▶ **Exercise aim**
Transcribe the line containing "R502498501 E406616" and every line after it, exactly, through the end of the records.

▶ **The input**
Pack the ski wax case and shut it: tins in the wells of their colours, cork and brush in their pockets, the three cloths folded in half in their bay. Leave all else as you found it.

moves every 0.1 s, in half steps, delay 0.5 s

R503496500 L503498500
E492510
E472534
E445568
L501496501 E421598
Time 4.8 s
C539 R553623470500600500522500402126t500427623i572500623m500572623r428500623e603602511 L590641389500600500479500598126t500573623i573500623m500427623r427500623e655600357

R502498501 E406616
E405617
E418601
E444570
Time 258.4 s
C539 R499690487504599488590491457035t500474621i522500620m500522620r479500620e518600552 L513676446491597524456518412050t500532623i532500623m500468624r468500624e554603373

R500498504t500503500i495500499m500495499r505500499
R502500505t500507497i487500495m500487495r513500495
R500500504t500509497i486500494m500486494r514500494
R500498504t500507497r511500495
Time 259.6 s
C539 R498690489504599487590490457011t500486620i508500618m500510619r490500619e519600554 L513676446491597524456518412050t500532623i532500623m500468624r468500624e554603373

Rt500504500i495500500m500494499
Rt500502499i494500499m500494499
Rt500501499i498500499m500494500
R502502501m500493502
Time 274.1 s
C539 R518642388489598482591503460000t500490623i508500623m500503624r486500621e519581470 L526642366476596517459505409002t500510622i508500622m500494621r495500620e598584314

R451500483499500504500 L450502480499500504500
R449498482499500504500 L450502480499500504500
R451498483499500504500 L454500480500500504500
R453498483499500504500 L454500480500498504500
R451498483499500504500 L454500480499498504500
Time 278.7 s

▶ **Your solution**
R502498501 E406616
E405617
E418601
E444570
Time 258.4 s
C539 R499690487504599488590491457035t500474621i522500620m500522620r479500620e518600552 L513676446491597524456518412050t500532623i532500623m500468624r468500624e554603373

R500498504t500503500i495500499m500495499r505500499
R502500505t500507497i487500495m500487495r513500495
R500500504t500509497i486500494m500486494r514500494
R500498504t500507497r511500495
Time 259.6 s
C539 R498690489504599487590490457011t500486620i508500618m500510619r490500619e519600554 L513676446491597524456518412050t500532623i532500623m500468624r468500624e554603373

Rt500504500i495500500m500494499
Rt500502499i494500499m500494499
Rt500501499i498500499m500494500
R502502501m500493502
Time 274.1 s
C539 R518642388489598482591503460000t500490623i508500623m500503624r486500621e519581470 L526642366476596517459505409002t500510622i508500622m500494621r495500620e598584314

R451500483499500504500 L450502480499500504500
R449498482499500504500 L450502480499500504500
R451498483499500504500 L454500480500500504500
R453498483499500504500 L454500480500498504500
R451498483499500504500 L454500480499498504500
Time 278.7 s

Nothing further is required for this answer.